Oh, dear brother, just don't hate me
For never standing by you or being by your side
Please don't blame me
I only did what I thought was truly right
Daryl swung his legs over the edge of the mattress, sighing as he shook his hair out around his face. How long had it been now since Merle had died? A couple of months at least.
Daryl could still remember how his brother's cut-off hand had felt wrapped in that stupid bandana, how he'd thrown it haphazardly in the face of that young Mexican kid as a way to scare him into spilling his information. But he hadn't just left it behind, at least not for a while, anyway. He'd lost it when that herd passed through on the highway, or at least he was pretty sure that was when he'd lost it. In any case, he hadn't had it when he got to Hershel's farm.
He remembered those few days in the woods, after the prison group had escaped from Woodbury, when it was just him and Merle against the world, like it had been before they'd found the Atlanta group. Daryl had regretted following after Merle then, but Merle was blood, and family came first. In the end, though, he'd left to go back to Rick and Carol and the rest of them.

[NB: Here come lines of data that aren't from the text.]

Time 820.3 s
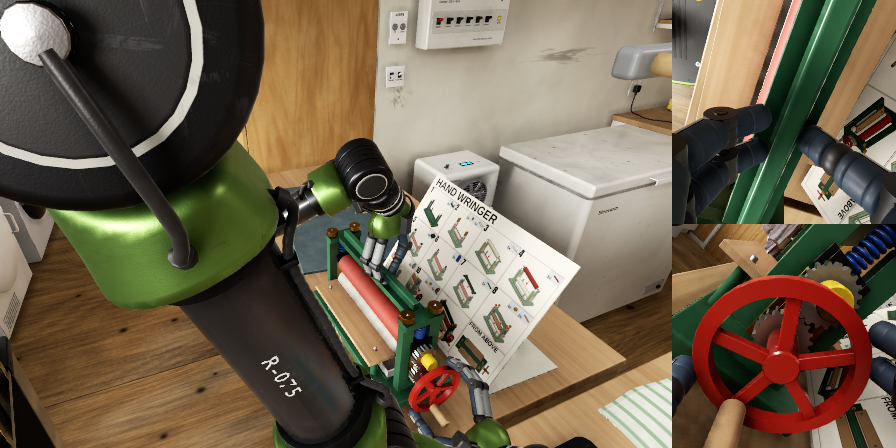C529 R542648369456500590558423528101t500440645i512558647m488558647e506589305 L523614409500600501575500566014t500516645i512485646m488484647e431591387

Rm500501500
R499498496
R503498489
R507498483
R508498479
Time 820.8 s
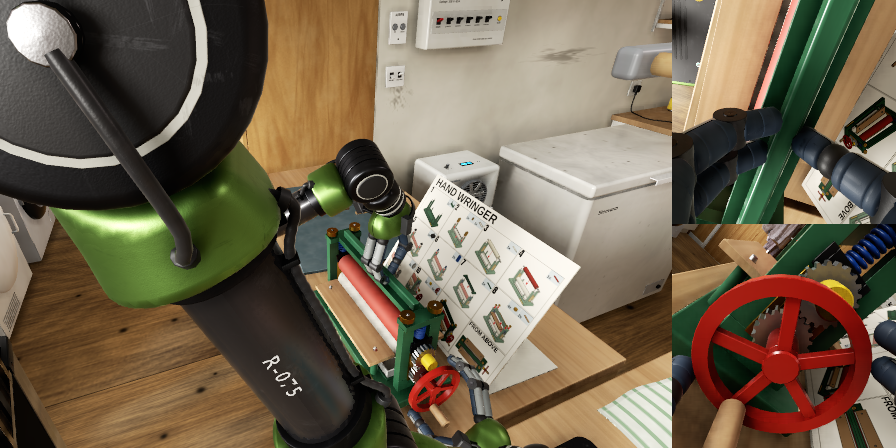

Why was that, anyway? Merle was his brother, his flesh and blood brother, but he'd chosen those he honestly hadn't known for very long over him. Maybe it was because he'd finally realized that family isn't always tied by blood, but by the hardships people faced together. If he were being honest, Daryl knew that Merle hadn't really had his best interests in mind, at least not until the very end of things. Merle just knew that Daryl would take his side, defend his kin, regardless of who was right or wrong.
I feel like running away
I'm still so far from home
You say that I'll never change
But what the fuck do you know?
Everyone who was related to Daryl by blood was dead now. None of them had thought he would amount to anything, but he was the one putting up with their shit, or saving their ass, and still thriving. And they had all been wrong when it came to who he was, and who he would be. He'd found his place in the world, found his home, and he'd fight to the death to protect this place he'd made for himself. These people were his real family now, and that was all that mattered. Fuck the memories, and the depression, and the horrible past; all of those things made him stronger now.
This was where he belonged, in this fucked up world, in a band of misfits, with the dead surrounding them. It was an odd place to call home, but it was his, and he was comfortable with it.
It all went by so fast;
I still can't change the past
I always will remember everything
If we could start again,
Would that have changed the end?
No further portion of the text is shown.